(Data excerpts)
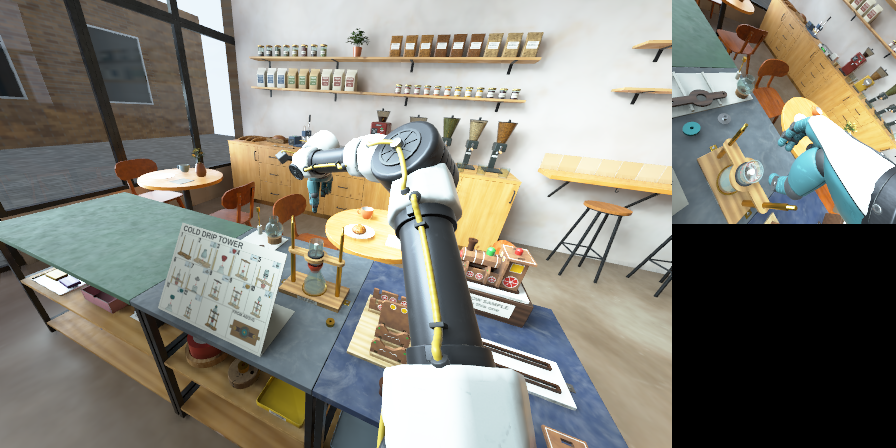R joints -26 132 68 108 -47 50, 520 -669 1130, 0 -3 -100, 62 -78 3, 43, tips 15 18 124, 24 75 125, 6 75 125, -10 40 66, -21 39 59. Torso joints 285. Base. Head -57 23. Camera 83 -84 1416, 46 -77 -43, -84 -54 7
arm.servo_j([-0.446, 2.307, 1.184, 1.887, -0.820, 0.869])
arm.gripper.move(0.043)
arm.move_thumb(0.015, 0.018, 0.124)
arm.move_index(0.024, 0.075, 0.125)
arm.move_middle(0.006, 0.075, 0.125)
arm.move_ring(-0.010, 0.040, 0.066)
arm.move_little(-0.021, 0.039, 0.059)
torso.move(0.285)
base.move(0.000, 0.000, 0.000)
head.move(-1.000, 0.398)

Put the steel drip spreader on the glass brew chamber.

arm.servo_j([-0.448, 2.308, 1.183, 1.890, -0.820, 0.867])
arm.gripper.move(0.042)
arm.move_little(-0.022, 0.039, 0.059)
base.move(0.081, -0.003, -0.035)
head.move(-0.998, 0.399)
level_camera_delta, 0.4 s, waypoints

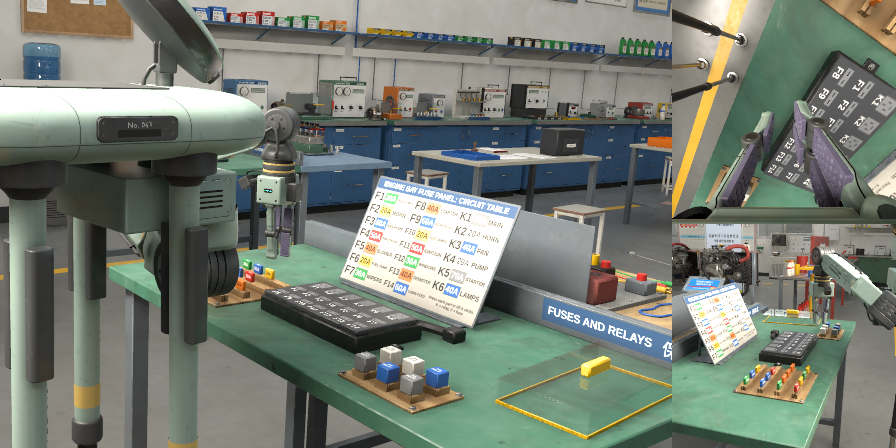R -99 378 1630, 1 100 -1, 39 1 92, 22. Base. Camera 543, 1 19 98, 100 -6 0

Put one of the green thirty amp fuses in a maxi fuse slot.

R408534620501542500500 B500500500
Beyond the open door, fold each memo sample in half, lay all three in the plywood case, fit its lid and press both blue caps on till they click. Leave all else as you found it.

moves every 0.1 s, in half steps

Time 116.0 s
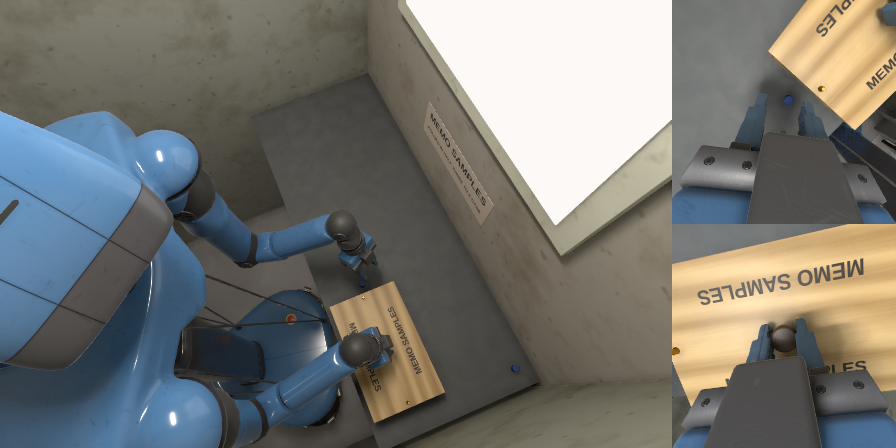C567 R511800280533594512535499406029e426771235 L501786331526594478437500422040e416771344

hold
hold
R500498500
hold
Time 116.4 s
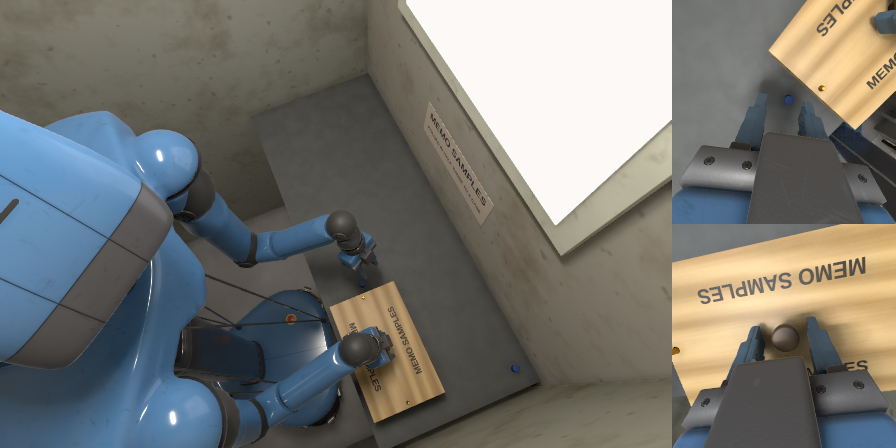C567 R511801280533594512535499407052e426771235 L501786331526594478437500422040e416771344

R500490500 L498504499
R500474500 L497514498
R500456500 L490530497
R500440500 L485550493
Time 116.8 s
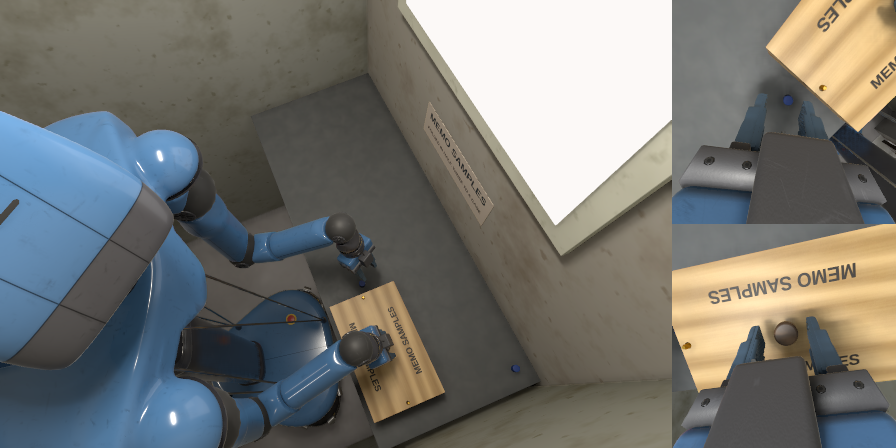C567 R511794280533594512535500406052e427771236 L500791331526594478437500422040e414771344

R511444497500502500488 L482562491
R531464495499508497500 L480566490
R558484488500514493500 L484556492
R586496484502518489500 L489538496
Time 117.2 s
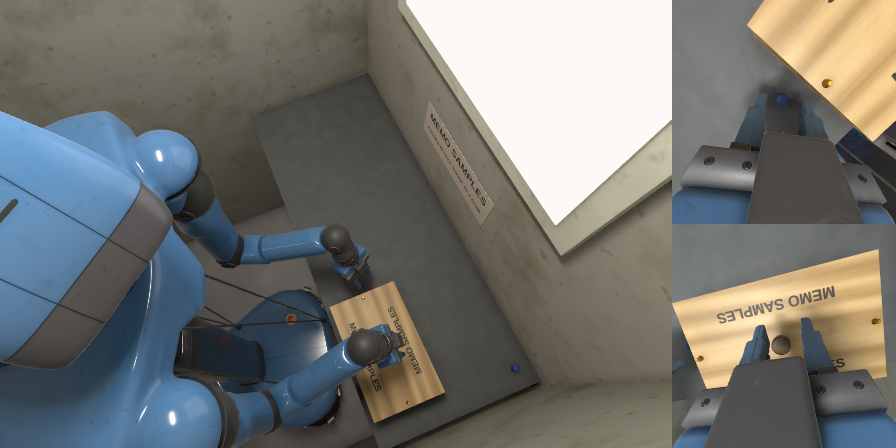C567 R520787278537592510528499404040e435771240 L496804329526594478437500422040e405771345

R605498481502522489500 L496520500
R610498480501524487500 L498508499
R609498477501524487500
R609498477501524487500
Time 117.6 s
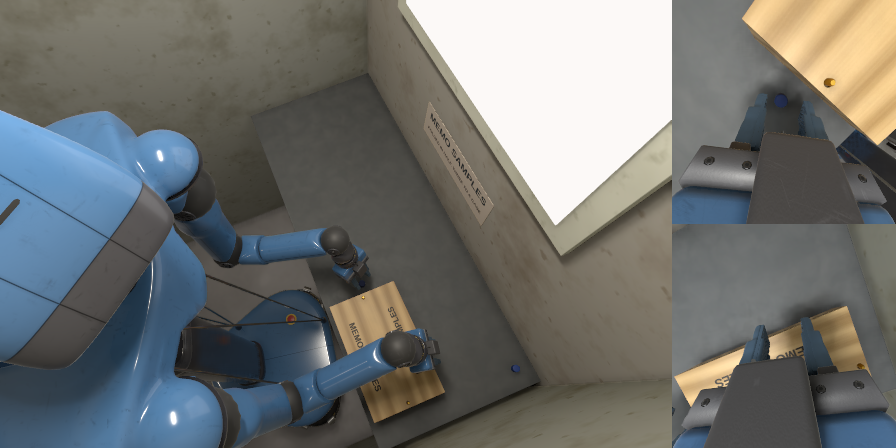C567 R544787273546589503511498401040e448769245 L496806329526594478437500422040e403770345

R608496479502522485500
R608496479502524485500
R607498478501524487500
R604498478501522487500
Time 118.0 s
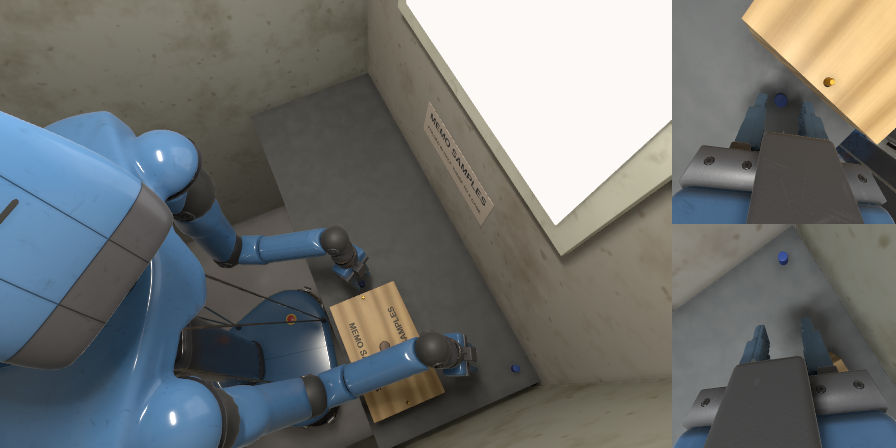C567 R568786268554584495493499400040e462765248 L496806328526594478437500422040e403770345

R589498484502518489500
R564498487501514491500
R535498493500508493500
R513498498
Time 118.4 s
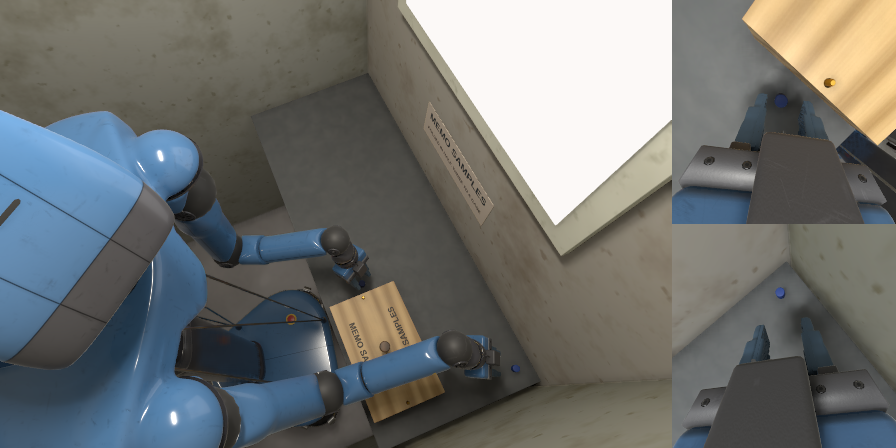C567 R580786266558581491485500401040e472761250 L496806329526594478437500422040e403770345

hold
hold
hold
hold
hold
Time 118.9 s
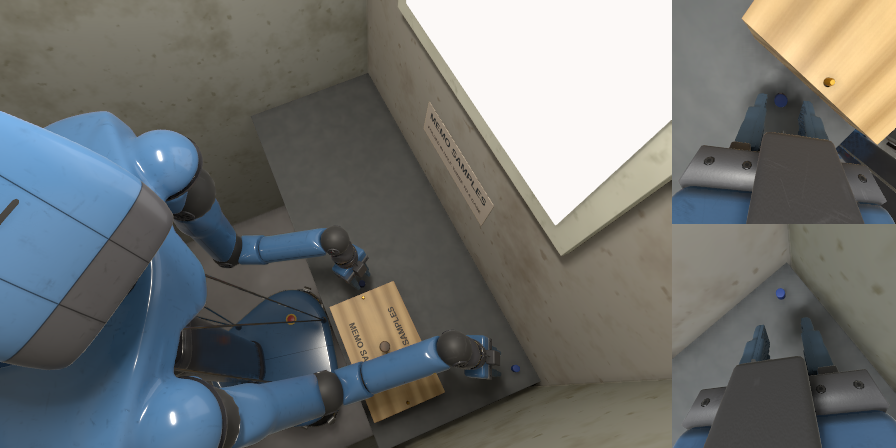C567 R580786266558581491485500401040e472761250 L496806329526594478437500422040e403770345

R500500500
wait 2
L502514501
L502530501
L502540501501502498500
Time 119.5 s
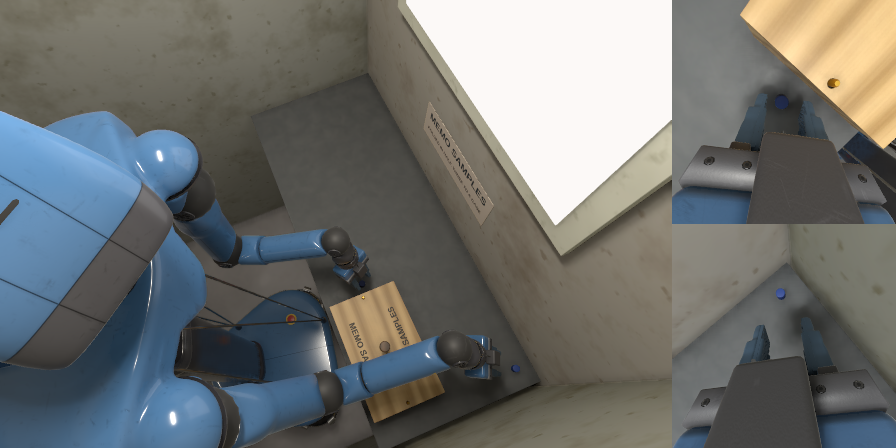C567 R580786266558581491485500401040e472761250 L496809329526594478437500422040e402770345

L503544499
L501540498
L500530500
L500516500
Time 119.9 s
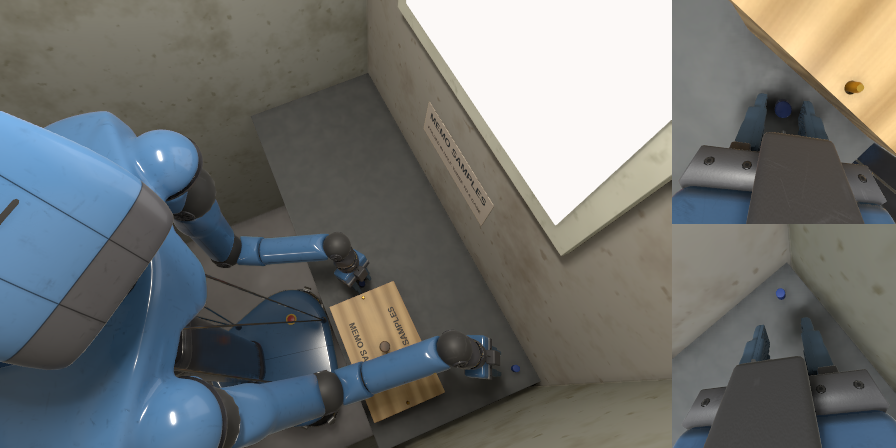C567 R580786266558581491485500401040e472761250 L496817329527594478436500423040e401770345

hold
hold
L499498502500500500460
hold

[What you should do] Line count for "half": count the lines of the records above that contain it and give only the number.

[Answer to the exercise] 2